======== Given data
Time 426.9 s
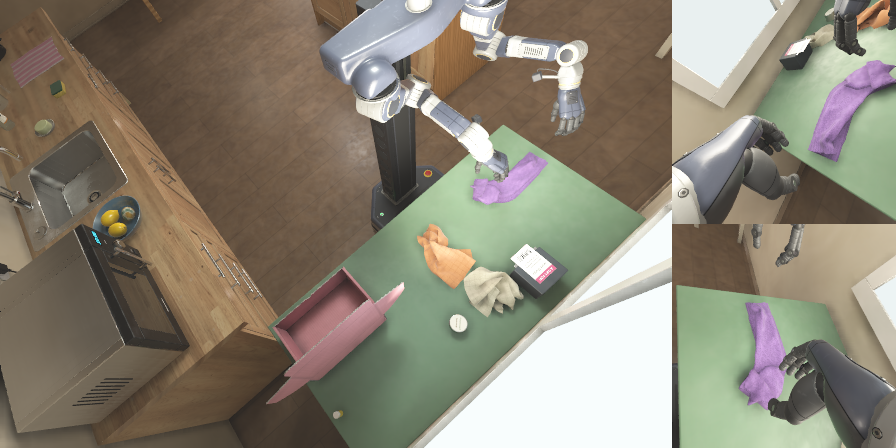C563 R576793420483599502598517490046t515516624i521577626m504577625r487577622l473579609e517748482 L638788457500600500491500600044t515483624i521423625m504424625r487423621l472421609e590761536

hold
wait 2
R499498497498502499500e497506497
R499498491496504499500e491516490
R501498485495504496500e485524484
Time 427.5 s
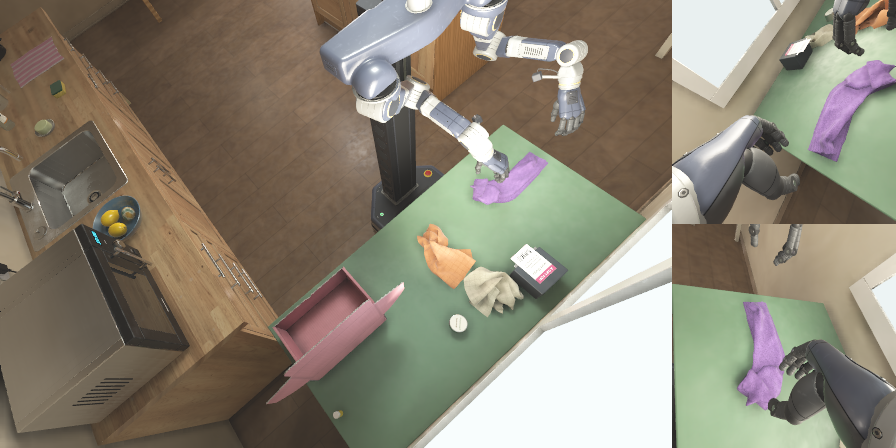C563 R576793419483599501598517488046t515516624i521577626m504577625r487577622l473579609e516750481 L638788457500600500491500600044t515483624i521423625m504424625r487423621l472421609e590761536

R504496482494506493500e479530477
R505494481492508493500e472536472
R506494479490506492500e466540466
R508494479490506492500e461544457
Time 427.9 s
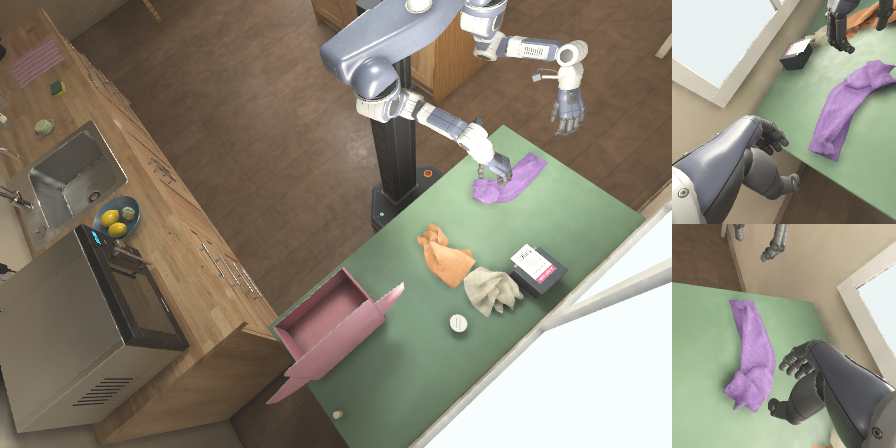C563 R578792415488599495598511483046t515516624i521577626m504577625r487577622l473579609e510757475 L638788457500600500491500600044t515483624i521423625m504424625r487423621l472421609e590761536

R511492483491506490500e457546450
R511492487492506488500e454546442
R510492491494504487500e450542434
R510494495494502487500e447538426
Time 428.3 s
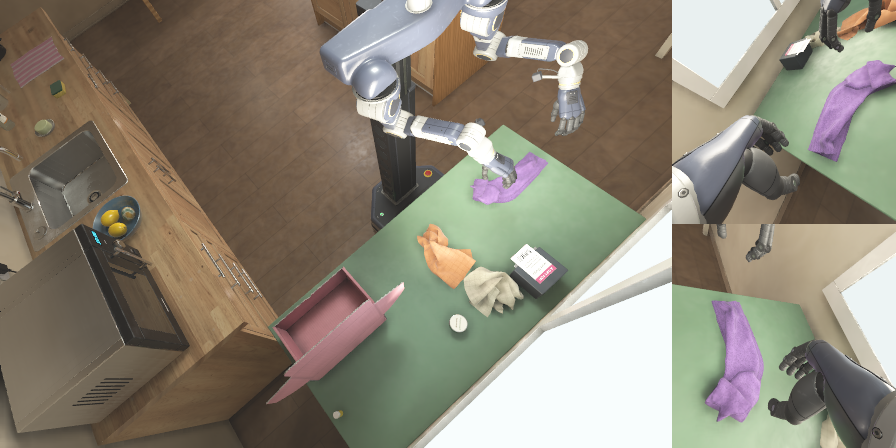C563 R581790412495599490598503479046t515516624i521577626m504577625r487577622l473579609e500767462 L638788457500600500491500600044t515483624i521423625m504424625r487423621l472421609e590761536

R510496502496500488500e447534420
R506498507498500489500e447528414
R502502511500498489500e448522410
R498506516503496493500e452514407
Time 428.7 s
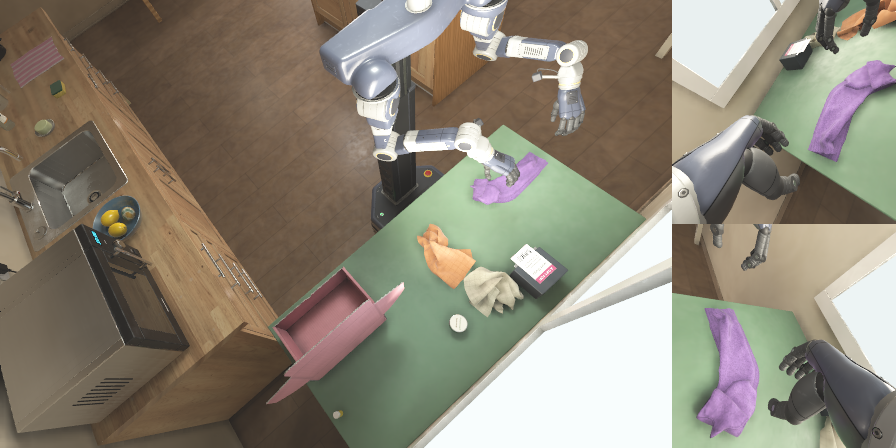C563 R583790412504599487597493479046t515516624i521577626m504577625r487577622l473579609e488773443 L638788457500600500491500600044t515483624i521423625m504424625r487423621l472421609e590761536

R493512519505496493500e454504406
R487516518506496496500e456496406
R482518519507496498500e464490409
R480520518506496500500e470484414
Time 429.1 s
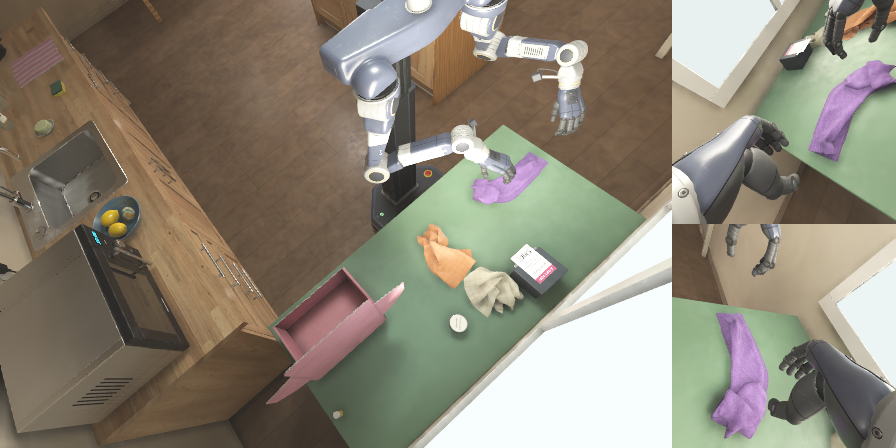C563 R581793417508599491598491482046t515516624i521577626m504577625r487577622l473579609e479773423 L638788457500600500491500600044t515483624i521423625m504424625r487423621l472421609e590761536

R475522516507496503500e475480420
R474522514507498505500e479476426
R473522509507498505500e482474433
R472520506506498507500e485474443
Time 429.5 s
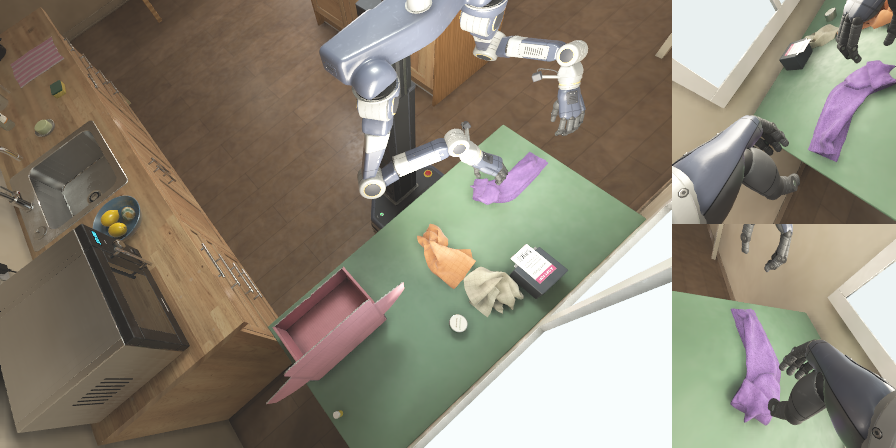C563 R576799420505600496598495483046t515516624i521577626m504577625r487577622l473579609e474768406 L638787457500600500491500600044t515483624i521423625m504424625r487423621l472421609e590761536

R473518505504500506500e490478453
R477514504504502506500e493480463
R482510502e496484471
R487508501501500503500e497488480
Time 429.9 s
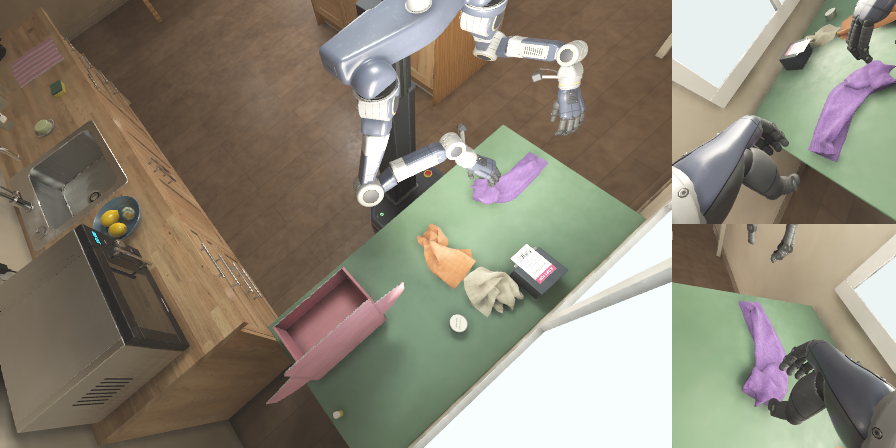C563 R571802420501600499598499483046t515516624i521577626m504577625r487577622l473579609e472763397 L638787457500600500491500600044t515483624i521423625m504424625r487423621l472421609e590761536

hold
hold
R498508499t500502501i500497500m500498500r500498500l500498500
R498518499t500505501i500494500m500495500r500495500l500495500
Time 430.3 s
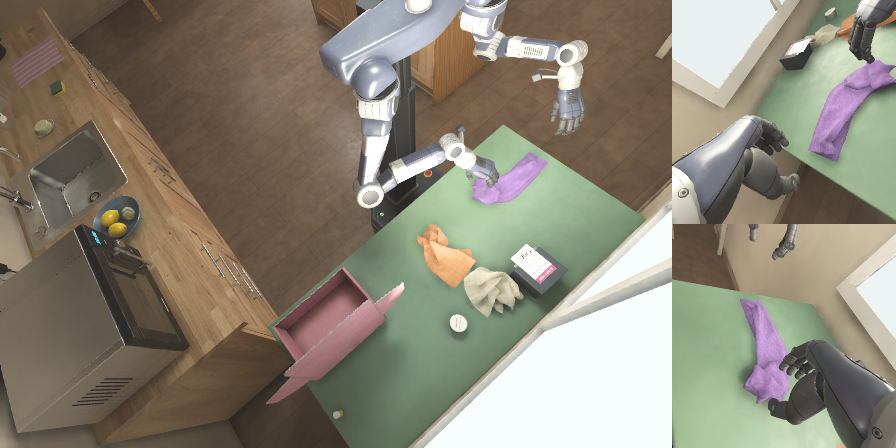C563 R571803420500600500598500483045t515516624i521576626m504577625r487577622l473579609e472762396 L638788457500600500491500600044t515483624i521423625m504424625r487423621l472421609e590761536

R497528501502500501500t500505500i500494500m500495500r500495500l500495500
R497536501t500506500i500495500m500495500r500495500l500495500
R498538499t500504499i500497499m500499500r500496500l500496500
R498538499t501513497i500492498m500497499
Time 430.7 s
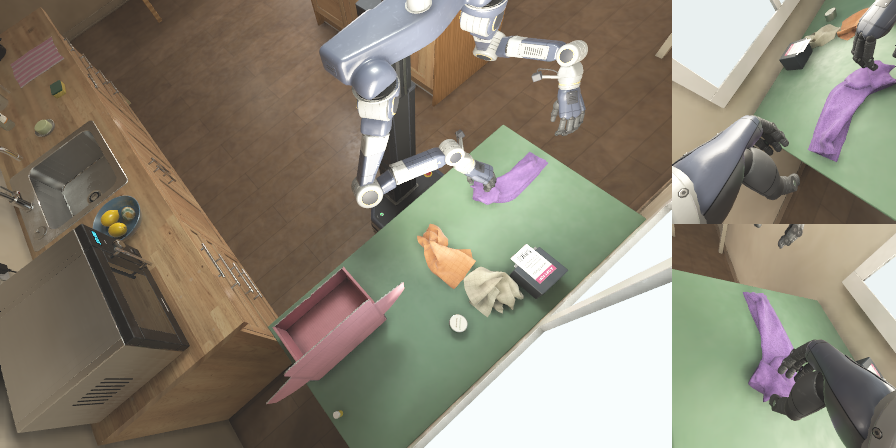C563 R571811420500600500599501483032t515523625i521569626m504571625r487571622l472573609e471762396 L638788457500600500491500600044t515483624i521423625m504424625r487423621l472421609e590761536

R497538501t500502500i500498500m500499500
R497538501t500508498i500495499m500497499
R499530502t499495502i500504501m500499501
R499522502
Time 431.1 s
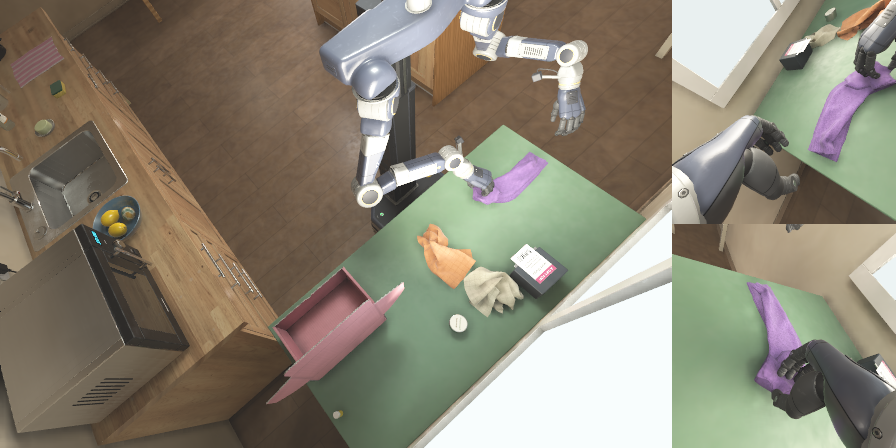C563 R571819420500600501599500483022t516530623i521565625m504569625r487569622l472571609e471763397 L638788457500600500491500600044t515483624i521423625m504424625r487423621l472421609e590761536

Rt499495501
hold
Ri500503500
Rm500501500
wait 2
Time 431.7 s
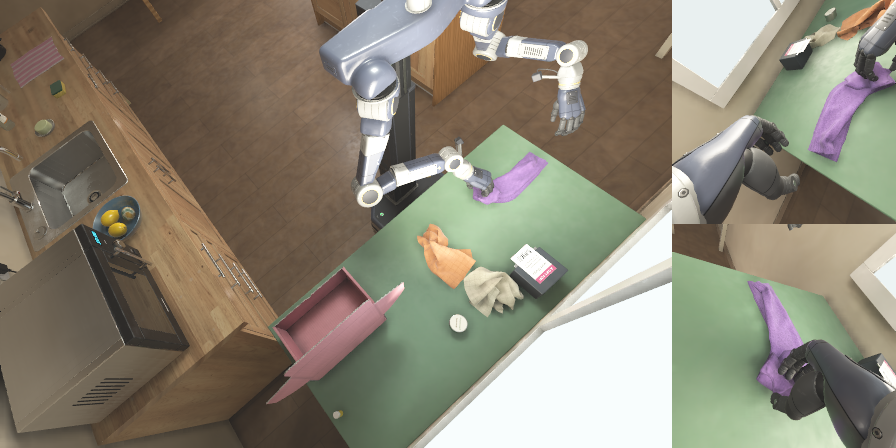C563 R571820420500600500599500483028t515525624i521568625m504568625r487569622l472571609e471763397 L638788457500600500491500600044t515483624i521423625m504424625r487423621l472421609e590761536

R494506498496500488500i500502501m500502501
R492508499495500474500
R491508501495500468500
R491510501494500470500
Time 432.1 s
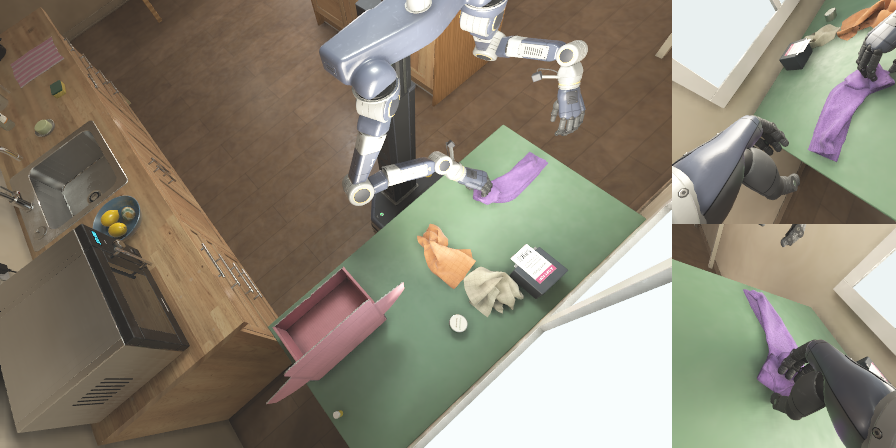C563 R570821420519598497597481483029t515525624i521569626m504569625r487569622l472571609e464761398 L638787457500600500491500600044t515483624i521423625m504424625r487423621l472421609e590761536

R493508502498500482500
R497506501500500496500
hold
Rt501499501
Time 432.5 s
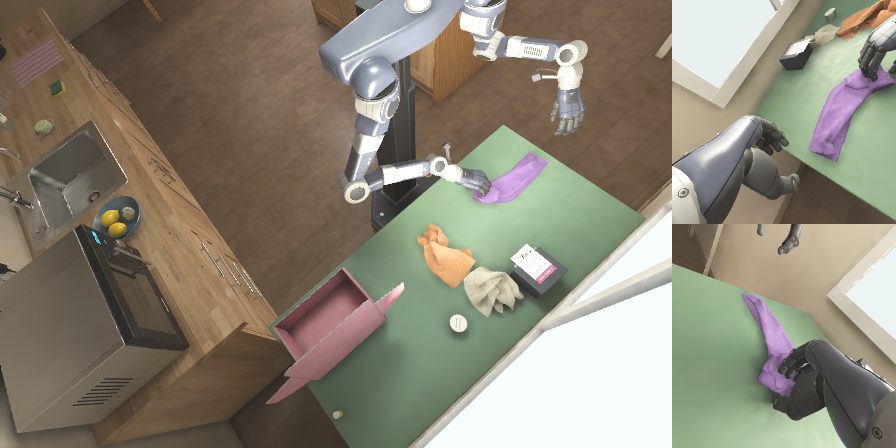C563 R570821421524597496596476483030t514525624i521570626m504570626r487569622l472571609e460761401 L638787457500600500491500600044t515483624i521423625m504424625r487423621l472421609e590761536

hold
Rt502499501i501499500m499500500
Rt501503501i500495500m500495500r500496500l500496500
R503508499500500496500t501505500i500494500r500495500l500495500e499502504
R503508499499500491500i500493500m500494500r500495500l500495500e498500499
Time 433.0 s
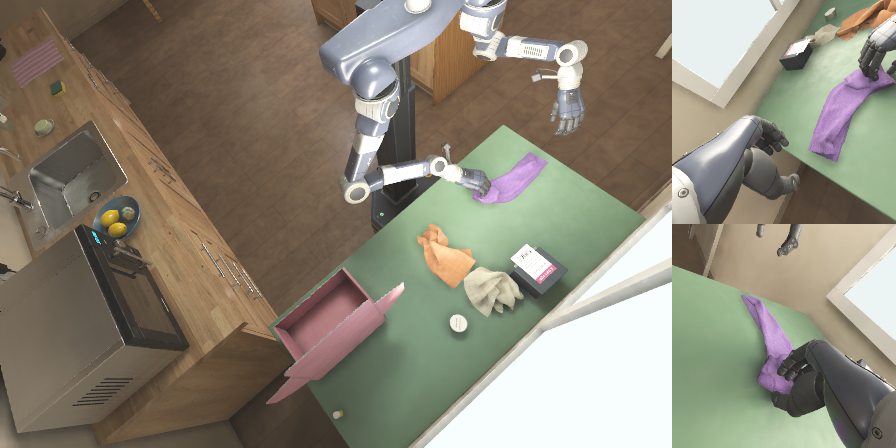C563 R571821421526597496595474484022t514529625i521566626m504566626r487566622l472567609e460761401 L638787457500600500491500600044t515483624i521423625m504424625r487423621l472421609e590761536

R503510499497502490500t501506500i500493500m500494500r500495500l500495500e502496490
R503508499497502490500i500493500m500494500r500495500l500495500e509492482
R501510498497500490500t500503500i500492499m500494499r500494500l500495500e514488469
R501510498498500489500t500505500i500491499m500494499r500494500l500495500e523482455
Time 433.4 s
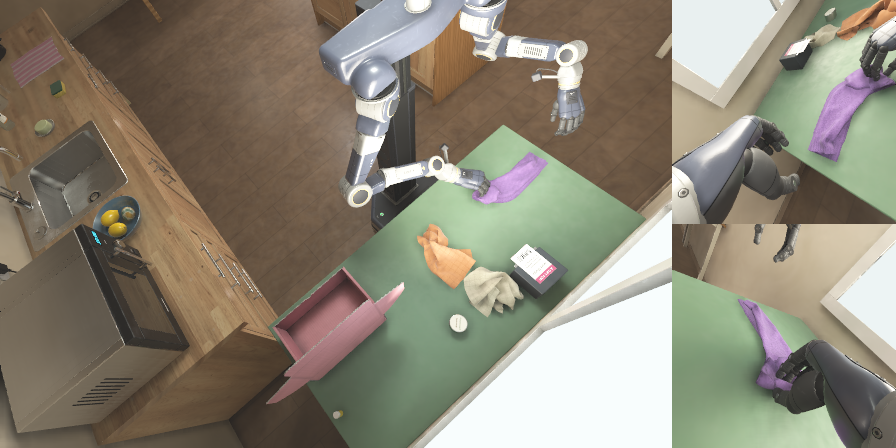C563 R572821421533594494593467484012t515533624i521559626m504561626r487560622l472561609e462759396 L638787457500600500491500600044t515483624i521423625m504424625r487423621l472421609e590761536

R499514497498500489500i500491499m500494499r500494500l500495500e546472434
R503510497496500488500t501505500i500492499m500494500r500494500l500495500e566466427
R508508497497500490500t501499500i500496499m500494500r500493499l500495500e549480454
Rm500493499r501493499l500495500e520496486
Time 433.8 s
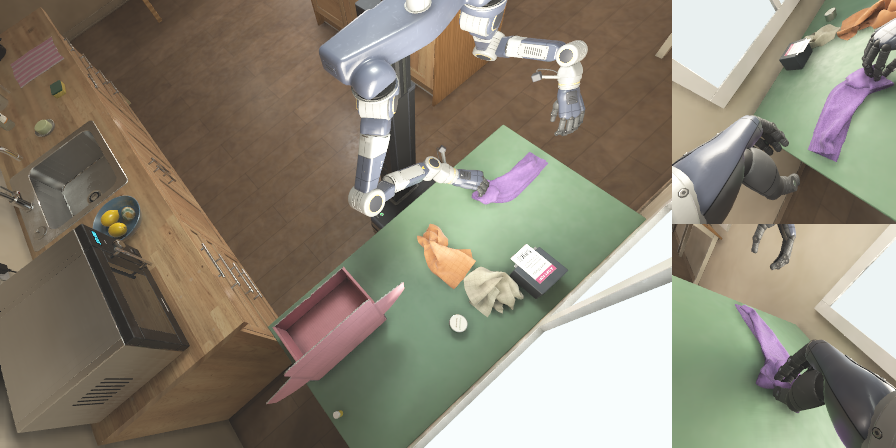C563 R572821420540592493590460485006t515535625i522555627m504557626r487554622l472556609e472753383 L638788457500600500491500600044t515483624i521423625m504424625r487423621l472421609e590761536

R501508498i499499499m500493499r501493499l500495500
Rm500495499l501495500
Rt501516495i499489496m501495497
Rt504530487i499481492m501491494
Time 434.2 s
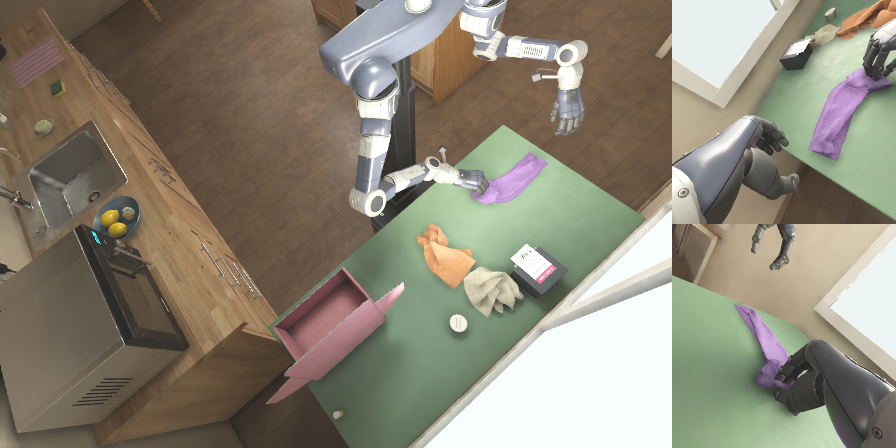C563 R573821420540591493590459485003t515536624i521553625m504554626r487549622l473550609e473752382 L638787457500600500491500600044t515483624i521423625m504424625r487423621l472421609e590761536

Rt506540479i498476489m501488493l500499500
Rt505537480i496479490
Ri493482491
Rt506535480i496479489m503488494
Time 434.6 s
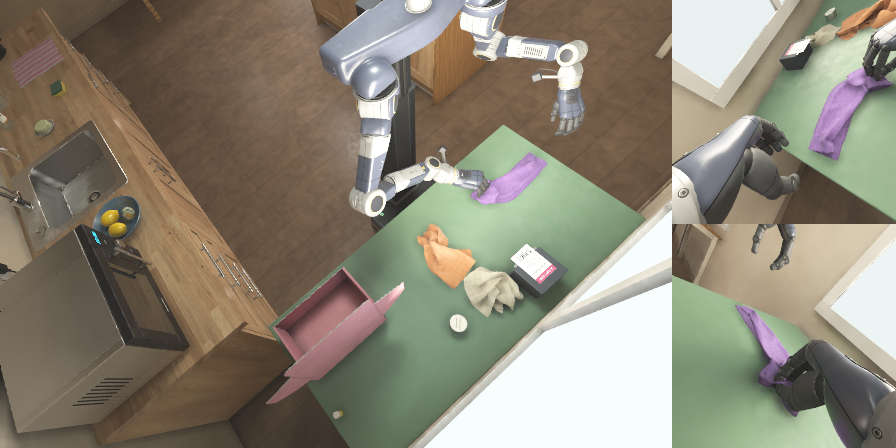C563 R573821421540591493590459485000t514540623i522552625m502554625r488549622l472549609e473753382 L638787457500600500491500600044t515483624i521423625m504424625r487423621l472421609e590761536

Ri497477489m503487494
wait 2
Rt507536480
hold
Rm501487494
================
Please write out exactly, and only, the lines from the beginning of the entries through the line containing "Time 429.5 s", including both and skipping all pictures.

Time 426.9 s
C563 R576793420483599502598517490046t515516624i521577626m504577625r487577622l473579609e517748482 L638788457500600500491500600044t515483624i521423625m504424625r487423621l472421609e590761536

hold
wait 2
R499498497498502499500e497506497
R499498491496504499500e491516490
R501498485495504496500e485524484
Time 427.5 s
C563 R576793419483599501598517488046t515516624i521577626m504577625r487577622l473579609e516750481 L638788457500600500491500600044t515483624i521423625m504424625r487423621l472421609e590761536

R504496482494506493500e479530477
R505494481492508493500e472536472
R506494479490506492500e466540466
R508494479490506492500e461544457
Time 427.9 s
C563 R578792415488599495598511483046t515516624i521577626m504577625r487577622l473579609e510757475 L638788457500600500491500600044t515483624i521423625m504424625r487423621l472421609e590761536

R511492483491506490500e457546450
R511492487492506488500e454546442
R510492491494504487500e450542434
R510494495494502487500e447538426
Time 428.3 s
C563 R581790412495599490598503479046t515516624i521577626m504577625r487577622l473579609e500767462 L638788457500600500491500600044t515483624i521423625m504424625r487423621l472421609e590761536

R510496502496500488500e447534420
R506498507498500489500e447528414
R502502511500498489500e448522410
R498506516503496493500e452514407
Time 428.7 s
C563 R583790412504599487597493479046t515516624i521577626m504577625r487577622l473579609e488773443 L638788457500600500491500600044t515483624i521423625m504424625r487423621l472421609e590761536

R493512519505496493500e454504406
R487516518506496496500e456496406
R482518519507496498500e464490409
R480520518506496500500e470484414
Time 429.1 s
C563 R581793417508599491598491482046t515516624i521577626m504577625r487577622l473579609e479773423 L638788457500600500491500600044t515483624i521423625m504424625r487423621l472421609e590761536

R475522516507496503500e475480420
R474522514507498505500e479476426
R473522509507498505500e482474433
R472520506506498507500e485474443
Time 429.5 s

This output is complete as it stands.